Although statistics on divorce rate in Nigeria are unreliable, a 2016 report by The Economist, quoted the National Bureau of Statistics that only 0.2 per cent of men and 0.3 per cent of women are affected by divorce. Al-Jazeera reported five years ago that the North has the highest divorce rate in West Africa with one in three marriages failing within the first three years.
The muted figures grossly underestimate millions of unreported cases and millions more of marriages contracted through the traditional marriage system, where divorce and separation are undocumented.
The family is under attack from a plethora of problems ranging from social-media induced alienation to domestic violence and abuse, and from irresponsible parenting to growing financial stress.

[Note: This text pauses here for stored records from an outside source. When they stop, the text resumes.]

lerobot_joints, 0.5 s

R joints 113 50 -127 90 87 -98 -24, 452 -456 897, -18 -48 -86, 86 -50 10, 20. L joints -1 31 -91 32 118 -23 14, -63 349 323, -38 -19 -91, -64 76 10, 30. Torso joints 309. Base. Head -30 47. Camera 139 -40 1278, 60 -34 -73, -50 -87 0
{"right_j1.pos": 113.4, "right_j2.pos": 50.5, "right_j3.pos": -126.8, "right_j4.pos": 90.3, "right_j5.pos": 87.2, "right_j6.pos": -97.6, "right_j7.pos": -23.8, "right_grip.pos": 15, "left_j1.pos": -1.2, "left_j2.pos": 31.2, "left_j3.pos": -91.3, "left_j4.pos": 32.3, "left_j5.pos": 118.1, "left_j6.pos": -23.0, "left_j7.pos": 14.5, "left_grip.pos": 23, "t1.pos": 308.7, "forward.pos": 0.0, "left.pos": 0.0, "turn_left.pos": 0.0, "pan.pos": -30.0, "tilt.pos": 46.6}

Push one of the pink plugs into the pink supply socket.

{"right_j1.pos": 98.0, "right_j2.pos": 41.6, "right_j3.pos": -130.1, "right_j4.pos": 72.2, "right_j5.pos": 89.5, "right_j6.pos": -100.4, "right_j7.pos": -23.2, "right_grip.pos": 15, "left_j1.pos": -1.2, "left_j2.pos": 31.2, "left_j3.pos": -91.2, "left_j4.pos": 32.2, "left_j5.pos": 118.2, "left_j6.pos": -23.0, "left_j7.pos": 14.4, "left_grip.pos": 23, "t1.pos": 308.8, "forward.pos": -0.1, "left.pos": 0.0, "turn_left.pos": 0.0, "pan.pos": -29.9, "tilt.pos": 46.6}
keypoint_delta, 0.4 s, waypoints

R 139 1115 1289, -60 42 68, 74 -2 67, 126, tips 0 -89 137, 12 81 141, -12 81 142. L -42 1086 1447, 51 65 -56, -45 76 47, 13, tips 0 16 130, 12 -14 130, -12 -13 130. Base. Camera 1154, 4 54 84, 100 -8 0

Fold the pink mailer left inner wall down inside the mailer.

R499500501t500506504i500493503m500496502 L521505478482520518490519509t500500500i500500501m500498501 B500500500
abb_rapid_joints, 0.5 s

These problems threaten the very foundations and viability of the home. To look to the family for values to help us disable the big man, revamp our systems and build strong institutions, we must repair the broken hedge.
We must take responsibility and recognise that what we do today, the choices we make, first as individuals and then as families and communities, have consequences and will shape the kind of institutions that we build.
This is a slightly modified version of the paper presented by Azu at the Family Values Delegates Conference in Lagos on Monday.